BECOMING A CHRIST-FOLLOWER

Excerpt from The Way of Transforming Discipleship
By Trevor Hudson and Stephen D. Bryant

I became a Christ-follower at the age of seventeen. The gracious invitation to "follow me" that was rooted in a great love that had sought me from my very beginnings burned its way into my heart and evoked both desire and response. Ever since that moment of new beginning I have been learning from Jesus how to live the one life that I have been given. This search has connected me with the lives of many other seeking pilgrims along the Way. In recent years I have come to recognize this common seeking as a widespread yearning in the hearts of men and women for an authentic spirituality.

Spirituality is a slippery word. Some are suspicious in its presence. For those whose daily lives revolve around frantic timetables of preparing breakfast, getting children to school on time, holding down a stressful eight-to-five job, paying monthly bills, and cleaning the house, spirituality sounds strange and impractical. It suggests another world of inactivity, passivity, and uninterrupted silences. For those whose life experiences have been scarred by suffering and oppression, the term often suggests escapism, indifference, and uninvolvement. Indeed, spirituality needs definition. Spirituality is being intentional about the development of those convictions, attitudes, and actions through which the Christ-following life is shaped and given personal expression within our everyday lives. In a nutshell, it is the way of transforming discipleship.

Amidst this widespread yearning for a vital and real spirituality we need to be discerning. Within contemporary Christian congregations some expressions of spirituality are foreign to the biblical tradition and unrelated to the spirit of the crucified and risen Lord. Some congregations are obsessively concerned with personal needs and have minimal concern for those who suffer. Alternatively, others frequently endorse a spirituality of social struggle and involvement that avoids the biblical imperative for personal conversion and transformation. Such endorsement falls victim to the dangerous illusion, alive and well in our midst, that we can build a more equitable, compassionate and just society while we remain the same and continue life as usual.

In The Way of Transforming Discipleship I offer a number of signposts that lead us to the development of a renewed spirituality centered in the life of Jesus, our ever-present Savior and Lord. I am neither an academic theologian nor an expert in the area of spirituality. The words that I share were birthed amidst the daily tasks of washing dishes and being a parent, the vocational commitments of breaking bread, supporting and encouraging people in their discipleship, and the continual challenges of a turbulent nation struggling to reconstruct itself along more democratic lines. Within these tasks, commitments, and crises, I have struggled, often unsuccessfully, to live an authentic Christ-following life. My words were shaped by these struggles.

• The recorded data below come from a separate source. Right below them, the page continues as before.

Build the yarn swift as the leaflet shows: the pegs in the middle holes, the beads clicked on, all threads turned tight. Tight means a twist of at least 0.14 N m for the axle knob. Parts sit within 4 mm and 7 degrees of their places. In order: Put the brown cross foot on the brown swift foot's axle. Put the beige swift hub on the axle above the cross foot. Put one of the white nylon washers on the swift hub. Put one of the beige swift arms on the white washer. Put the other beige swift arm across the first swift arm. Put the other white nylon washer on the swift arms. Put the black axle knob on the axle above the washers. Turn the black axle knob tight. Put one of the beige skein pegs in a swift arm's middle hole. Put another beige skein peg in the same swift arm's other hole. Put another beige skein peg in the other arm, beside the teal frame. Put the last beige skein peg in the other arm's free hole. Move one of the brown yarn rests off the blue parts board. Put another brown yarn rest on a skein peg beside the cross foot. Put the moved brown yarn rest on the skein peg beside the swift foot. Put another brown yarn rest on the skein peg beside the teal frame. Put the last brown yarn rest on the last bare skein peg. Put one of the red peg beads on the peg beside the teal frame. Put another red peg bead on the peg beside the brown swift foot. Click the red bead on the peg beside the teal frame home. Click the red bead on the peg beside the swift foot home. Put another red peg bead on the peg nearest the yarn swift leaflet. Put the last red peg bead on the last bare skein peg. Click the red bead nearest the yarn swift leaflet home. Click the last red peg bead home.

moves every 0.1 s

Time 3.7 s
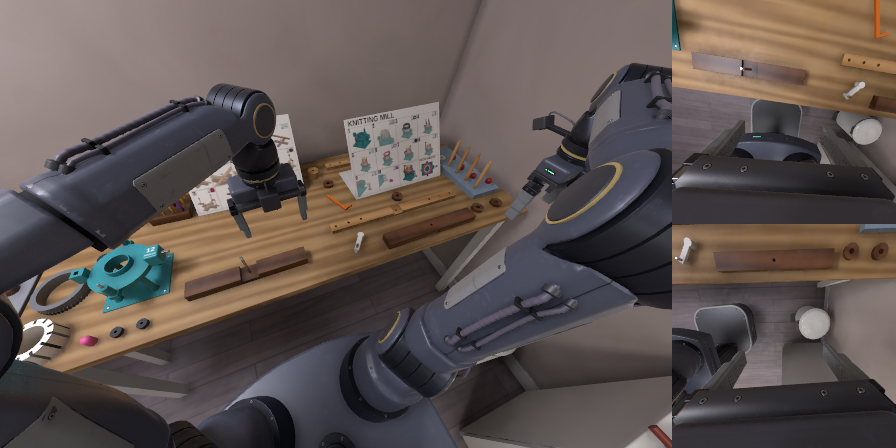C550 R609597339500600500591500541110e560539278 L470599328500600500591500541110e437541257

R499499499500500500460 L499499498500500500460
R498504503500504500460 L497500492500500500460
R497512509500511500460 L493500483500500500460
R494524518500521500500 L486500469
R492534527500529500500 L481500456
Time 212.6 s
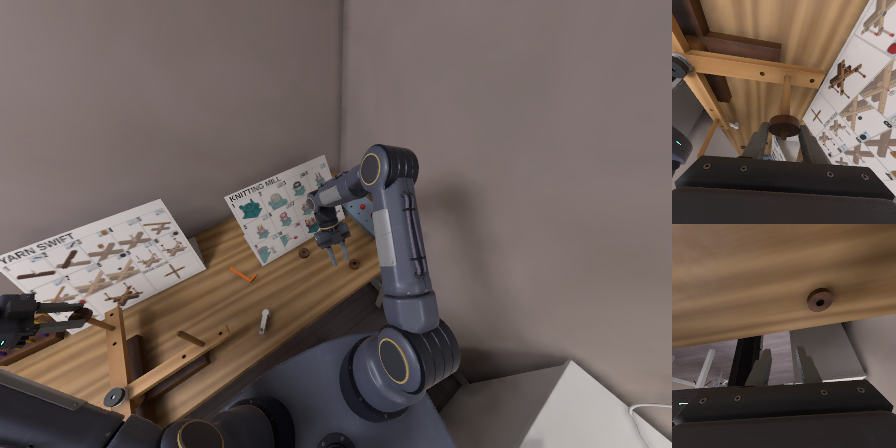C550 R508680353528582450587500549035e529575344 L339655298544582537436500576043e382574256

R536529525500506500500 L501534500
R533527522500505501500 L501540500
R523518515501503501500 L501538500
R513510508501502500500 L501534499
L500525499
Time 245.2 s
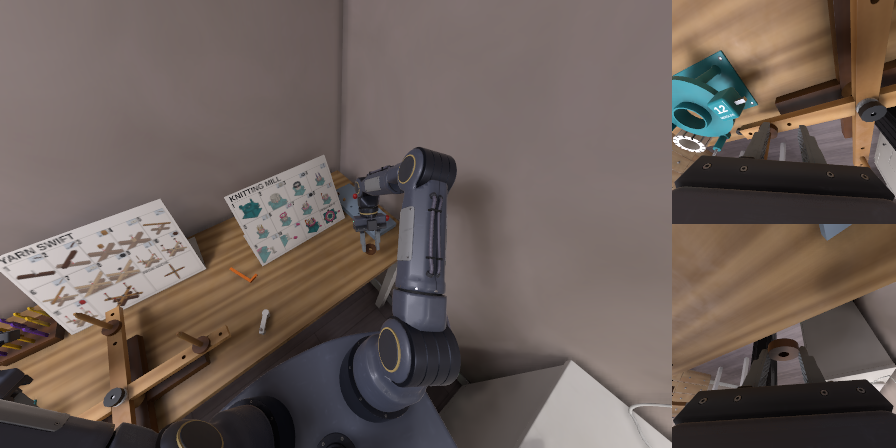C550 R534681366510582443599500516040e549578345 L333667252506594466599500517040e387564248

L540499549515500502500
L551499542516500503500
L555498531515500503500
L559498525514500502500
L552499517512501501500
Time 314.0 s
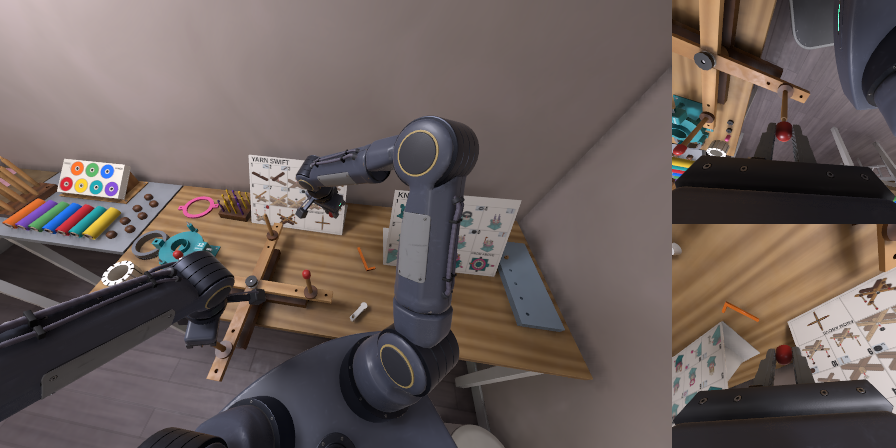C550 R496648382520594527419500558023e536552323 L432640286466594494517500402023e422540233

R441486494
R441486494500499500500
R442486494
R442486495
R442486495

Wherever you may find yourself along the Way, may you discover in these reflections some nourishing food for the journey. It is my hope that in offering these few signposts, all of us may become more radically open to the transformation that God is able to bring about in our personal and social lives. An authentic Christian spirituality always stretches towards the transforming of our personal lives and of the societies in which we live, work, and play. I will be immeasurably grateful if, in the lives of some fellow pilgrims and seekers, these signposts contribute to this transformation.